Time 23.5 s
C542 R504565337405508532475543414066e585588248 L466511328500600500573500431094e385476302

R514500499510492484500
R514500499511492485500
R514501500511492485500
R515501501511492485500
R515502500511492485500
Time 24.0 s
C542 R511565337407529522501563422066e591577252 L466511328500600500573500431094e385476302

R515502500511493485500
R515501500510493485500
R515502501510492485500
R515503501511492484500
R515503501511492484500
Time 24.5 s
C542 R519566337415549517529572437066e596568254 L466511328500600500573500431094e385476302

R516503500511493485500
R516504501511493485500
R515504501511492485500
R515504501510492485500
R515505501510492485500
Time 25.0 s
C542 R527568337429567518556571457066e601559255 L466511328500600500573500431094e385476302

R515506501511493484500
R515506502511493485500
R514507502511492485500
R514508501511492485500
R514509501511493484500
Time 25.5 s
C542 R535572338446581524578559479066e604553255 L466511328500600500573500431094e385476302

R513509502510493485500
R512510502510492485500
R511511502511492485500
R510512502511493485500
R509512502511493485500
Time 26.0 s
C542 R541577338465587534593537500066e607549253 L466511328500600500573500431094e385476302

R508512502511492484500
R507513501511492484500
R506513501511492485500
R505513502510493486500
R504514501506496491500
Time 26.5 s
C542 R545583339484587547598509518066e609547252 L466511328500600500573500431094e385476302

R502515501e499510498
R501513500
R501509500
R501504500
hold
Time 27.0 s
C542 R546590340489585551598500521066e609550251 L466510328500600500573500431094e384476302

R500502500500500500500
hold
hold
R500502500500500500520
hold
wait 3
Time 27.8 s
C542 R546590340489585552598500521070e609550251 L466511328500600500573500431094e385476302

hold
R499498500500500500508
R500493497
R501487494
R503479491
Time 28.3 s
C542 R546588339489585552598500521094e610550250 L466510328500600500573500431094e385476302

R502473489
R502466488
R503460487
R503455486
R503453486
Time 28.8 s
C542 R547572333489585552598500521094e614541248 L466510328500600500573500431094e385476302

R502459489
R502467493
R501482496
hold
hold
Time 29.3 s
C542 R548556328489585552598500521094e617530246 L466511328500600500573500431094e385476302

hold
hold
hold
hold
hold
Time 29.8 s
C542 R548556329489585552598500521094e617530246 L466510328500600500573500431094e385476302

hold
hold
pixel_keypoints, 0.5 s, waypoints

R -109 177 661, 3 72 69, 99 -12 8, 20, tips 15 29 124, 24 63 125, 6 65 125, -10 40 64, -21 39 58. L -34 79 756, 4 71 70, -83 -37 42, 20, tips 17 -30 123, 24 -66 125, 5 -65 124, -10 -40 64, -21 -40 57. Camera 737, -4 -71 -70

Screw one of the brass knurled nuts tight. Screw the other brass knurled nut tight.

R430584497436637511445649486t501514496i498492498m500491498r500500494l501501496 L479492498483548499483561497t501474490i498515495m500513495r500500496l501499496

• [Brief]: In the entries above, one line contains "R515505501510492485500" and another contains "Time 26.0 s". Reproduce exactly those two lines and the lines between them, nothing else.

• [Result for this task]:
R515505501510492485500
Time 25.0 s
C542 R527568337429567518556571457066e601559255 L466511328500600500573500431094e385476302

R515506501511493484500
R515506502511493485500
R514507502511492485500
R514508501511492485500
R514509501511493484500
Time 25.5 s
C542 R535572338446581524578559479066e604553255 L466511328500600500573500431094e385476302

R513509502510493485500
R512510502510492485500
R511511502511492485500
R510512502511493485500
R509512502511493485500
Time 26.0 s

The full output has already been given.